CREATE INDEX idx_comp ON TBL (a, (b>1), c);

you can index from a all the way through c. If you need (c,b) ordering:

CREATE INDEX idx_comp ON TBL (a, (b>1), c, b);

And if you’re sorting on something like (a+b), you can also create a functional index on (a+b).

Other Use Cases

  • Date-based filtering, like indexing YEAR() or DATE().
  • Price calculations in your queries.
  • Case conversions (UPPER(), LOWER()).
  • Rounding functions like FLOOR().

Just note that nondeterministic functions (e.g., RAND()) can’t be used in functional indexes.

Comparison of Similar Features

Here’s a quick table comparing approaches. Moving from left to right, the column is “closer” to being a real, physical column.

Each option shifts where and when you pay the cost. If you only need the computed value for filtering, a functional index is handy. Keep in mind any index will add overhead for updates.
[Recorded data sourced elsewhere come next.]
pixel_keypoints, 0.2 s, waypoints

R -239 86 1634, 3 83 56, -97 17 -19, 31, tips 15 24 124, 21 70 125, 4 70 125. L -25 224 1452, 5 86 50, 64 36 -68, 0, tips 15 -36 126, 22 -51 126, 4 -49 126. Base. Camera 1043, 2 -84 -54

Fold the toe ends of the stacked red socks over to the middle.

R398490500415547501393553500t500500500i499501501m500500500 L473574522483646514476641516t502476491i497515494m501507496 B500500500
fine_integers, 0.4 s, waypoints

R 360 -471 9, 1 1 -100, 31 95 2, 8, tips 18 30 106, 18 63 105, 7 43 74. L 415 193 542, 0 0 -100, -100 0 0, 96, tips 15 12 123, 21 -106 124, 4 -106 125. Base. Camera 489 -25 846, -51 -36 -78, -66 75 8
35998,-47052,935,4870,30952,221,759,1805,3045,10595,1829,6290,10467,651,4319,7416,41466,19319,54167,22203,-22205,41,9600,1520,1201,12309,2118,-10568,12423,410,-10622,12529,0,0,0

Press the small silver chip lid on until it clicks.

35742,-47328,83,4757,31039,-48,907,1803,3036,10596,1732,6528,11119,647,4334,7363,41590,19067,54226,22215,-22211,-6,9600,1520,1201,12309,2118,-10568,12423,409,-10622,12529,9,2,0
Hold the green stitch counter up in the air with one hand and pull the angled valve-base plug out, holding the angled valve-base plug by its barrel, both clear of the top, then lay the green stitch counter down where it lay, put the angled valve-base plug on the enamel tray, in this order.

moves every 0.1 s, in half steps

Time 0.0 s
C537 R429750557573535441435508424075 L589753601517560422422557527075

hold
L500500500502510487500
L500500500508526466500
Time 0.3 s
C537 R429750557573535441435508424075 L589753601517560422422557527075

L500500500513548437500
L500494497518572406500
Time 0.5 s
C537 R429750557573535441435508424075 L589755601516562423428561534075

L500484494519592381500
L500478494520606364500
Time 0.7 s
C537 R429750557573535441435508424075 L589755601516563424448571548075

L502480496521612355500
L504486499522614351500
In other words, functional indexes store the “precomputed” result inside the index itself, letting you filter on it without adding a new column. But there’s always the tradeoff: if this is part of your fundamental logic, maybe consider re-architecting to keep your data model clean.

Wrap-Up

By encoding logic into functions, you can greatly expand how you leverage indexes. It’s a powerful trick for queries that would otherwise suffer from partial index usage, range scans, or expensive lookups on big text columns. At the same time, be aware of the maintainability tradeoffs — hardcoding constants and rewriting queries can accumulate technical debt if not revisited later.